This week I’ll be profiling a few of the people attending Jive’s Enterprise UI Summit, which is Thursday & Friday in Aspen.
What are you currently focused on at SAP?
Running a 180 person UX team located in 8 different countries. Defining the strategy and leading the execution of a whole new generation of experience design for SAP.
Is there such thing as an Enterprise User Interface? What does it mean to you?
From a user experience perspective I am not sure there is “enterprise software” as much as there are “enterprise requirements.” Sometime you can use existing design patterns and sometimes you need a different solution.
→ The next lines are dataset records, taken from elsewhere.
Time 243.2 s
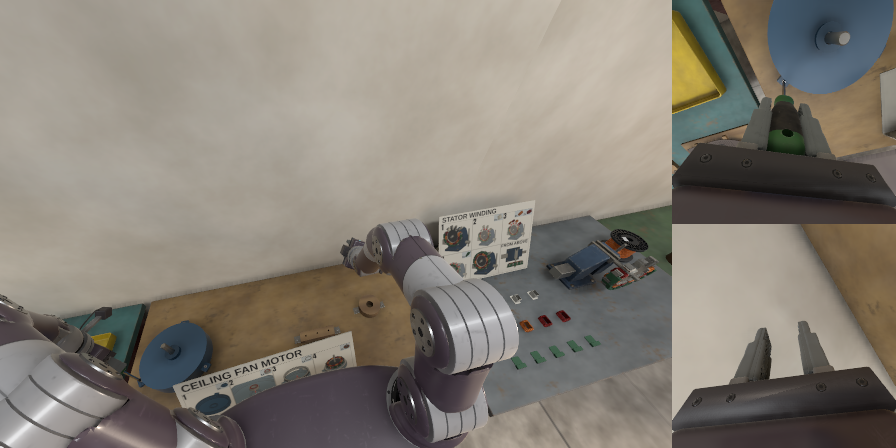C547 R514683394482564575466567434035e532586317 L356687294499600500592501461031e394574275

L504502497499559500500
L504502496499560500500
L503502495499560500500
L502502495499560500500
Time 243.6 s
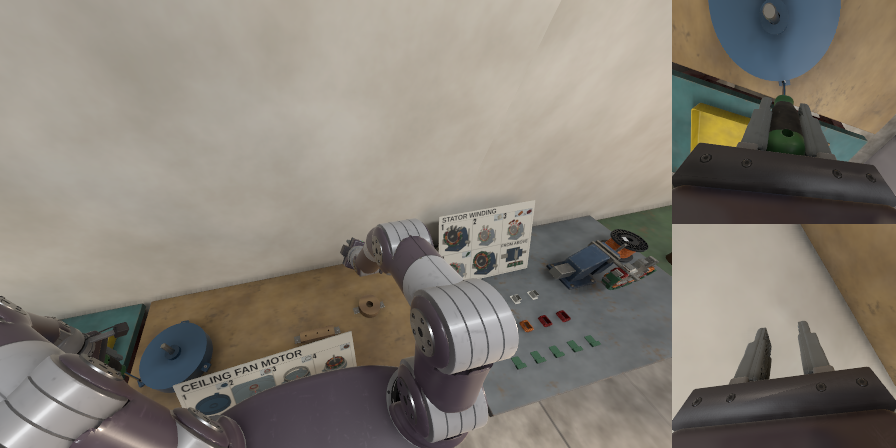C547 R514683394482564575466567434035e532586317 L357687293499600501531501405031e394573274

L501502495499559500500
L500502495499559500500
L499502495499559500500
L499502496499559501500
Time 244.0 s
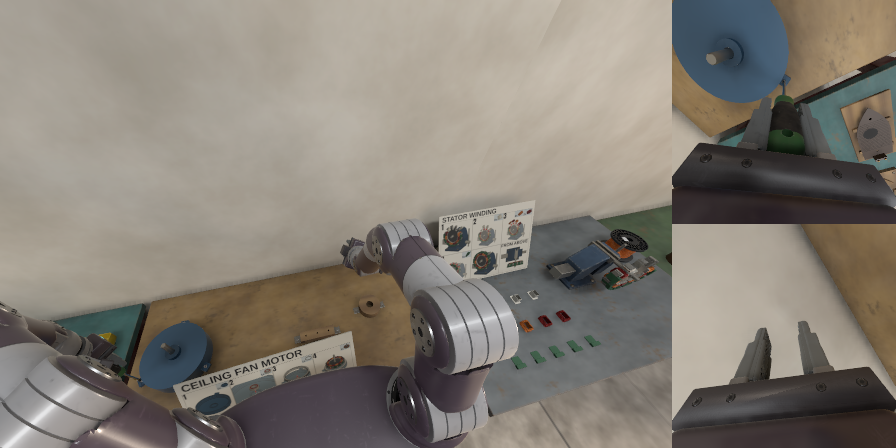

However when your product has to run concurrently in 30 different languages with 5,000 users connected at a time and know the tax and HR law in every country on the planet before the user can click on the SAVE button this is not what teams are designing for.
What makes a good UI?
Balance. Balance between interaction, the appropriate content/function and speed to let people get their work done and then get back to their lives.
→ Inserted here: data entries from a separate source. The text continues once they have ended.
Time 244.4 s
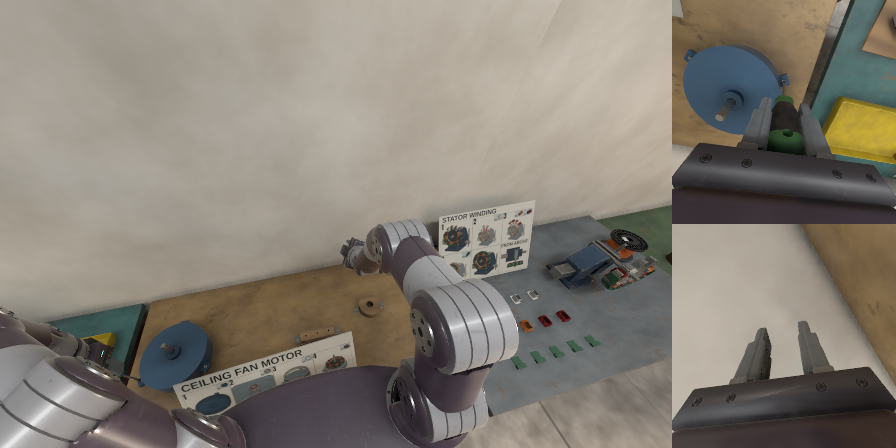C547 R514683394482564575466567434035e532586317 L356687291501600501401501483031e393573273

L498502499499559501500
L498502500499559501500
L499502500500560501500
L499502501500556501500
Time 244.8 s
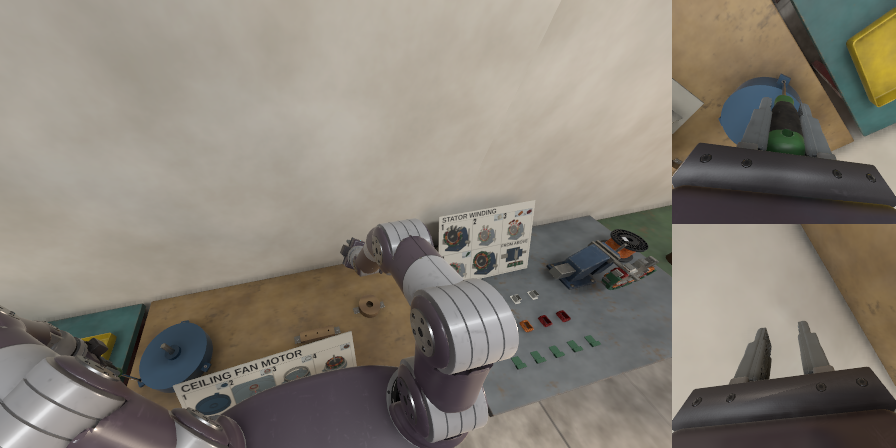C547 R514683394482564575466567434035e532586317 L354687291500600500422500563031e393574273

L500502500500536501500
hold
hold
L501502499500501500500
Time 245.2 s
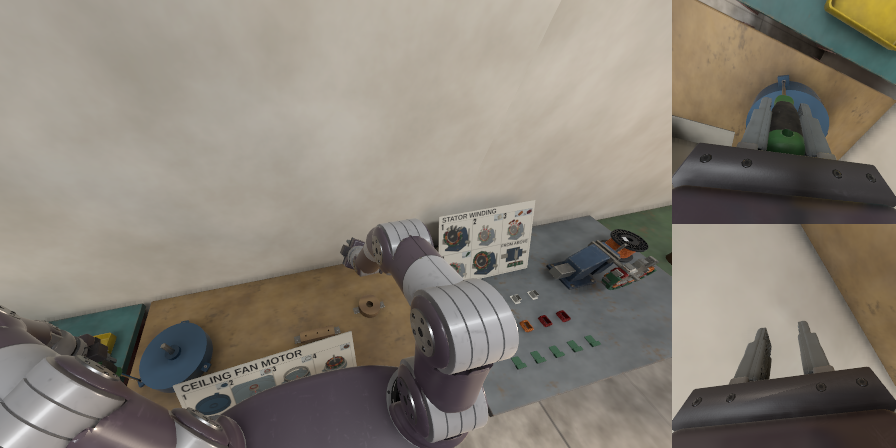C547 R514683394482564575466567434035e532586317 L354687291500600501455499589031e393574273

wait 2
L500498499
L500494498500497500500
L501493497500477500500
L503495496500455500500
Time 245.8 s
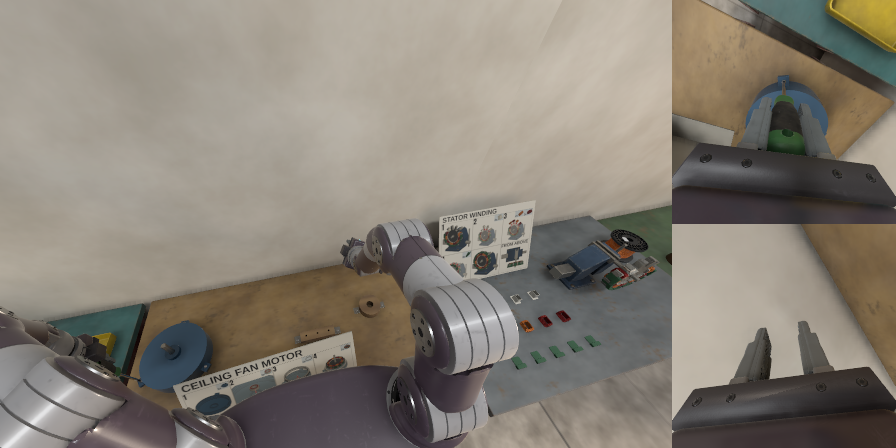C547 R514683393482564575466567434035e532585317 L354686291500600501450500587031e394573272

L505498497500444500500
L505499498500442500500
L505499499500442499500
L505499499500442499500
What are some examples of good and bad Enterprise UIs?
It is up to the users to decide what is good or bad. Not me. I included a photo of current generation of SAP UI. This is really a historical snapshot in a sense because once you put something out in a company like SAP or MSFT it stays in the market for a decade or more. In this second photo you can see a combination of traditional enterprise style data entry forms which has as it’s root window a portal/mashup type of environment. Kind of a cross between the old client server world and Web 1.0.
Why is enterprise software user interface and user experience been a lack of focus, historically?
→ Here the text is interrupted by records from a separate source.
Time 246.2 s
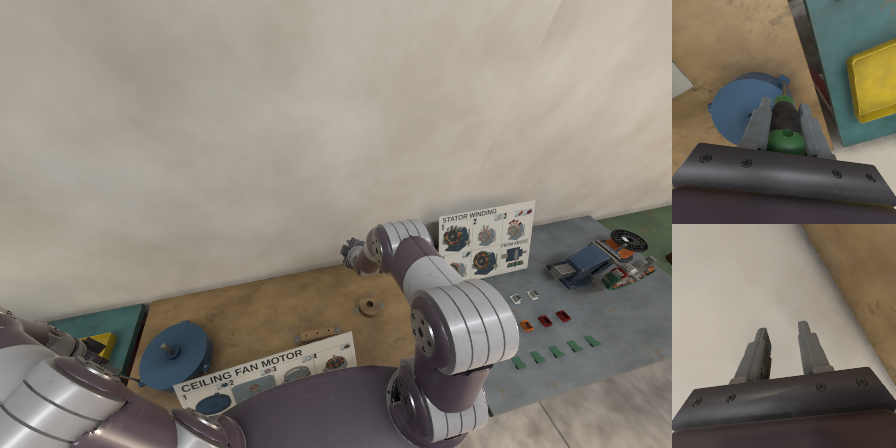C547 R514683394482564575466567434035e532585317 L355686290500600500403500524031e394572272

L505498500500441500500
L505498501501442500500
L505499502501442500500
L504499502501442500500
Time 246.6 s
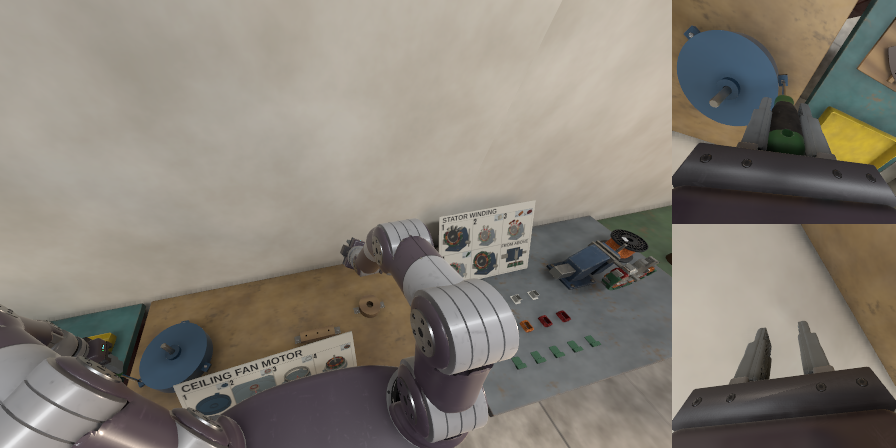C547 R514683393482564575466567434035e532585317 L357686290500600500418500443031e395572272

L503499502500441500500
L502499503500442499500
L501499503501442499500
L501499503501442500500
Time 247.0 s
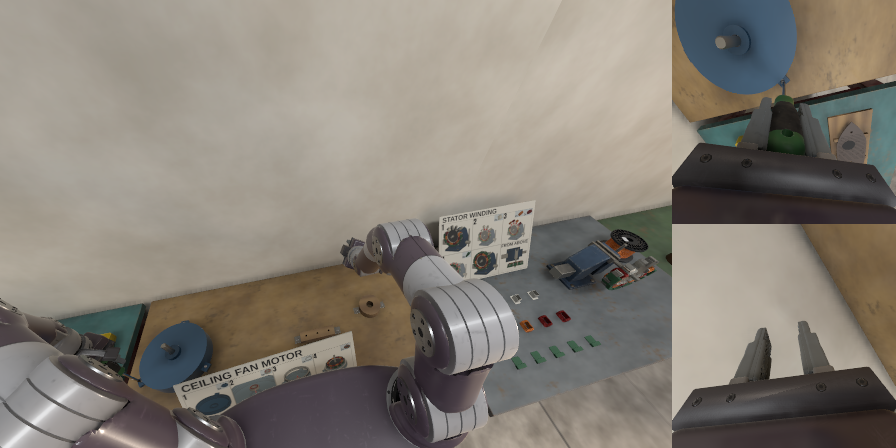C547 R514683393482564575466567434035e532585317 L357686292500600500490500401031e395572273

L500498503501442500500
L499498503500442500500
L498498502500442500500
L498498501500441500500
Because the functional requirements were so difficult to meet that the majority of engineering effort was spent on accuracy and reliability. Similar to building the space shuttle or any other moon shot type endeavor.
Do you see change occurring and if so, what’s driving that change?
The main thing that is changing is that the buying decision for enterprise software is moving from the CIO level and into the hands of the users themselves. These users have expectations based on popular retail products and the web.
What’s uniquely hard about designing for enterprise software?
Our next generation is much different and more in line with the expectations of Millennials featuring a lot more focus on collaboration and unstructured data. All the business structured data is already captured in SAP. There is no place else to put it but the unstructured stuff is 80% of the volume. What makes Enterprise software different in this case is that even the unstructured information must be related to a business process (either formal or informal) and therefore must be treated with a degree of security, legal requirements and auditing that is simply not available in the types of collaboration tools on the market today. Even today’s best web focused search tools are not adequate to meet the legal requirements.
What do you hope to get out of the Enterprise UI Summit this week?
Ideas and insights into whether the current approach of collaboration products can scale to meet the requirements of the large enterprise customers or if a totally new approach and opportunity exists.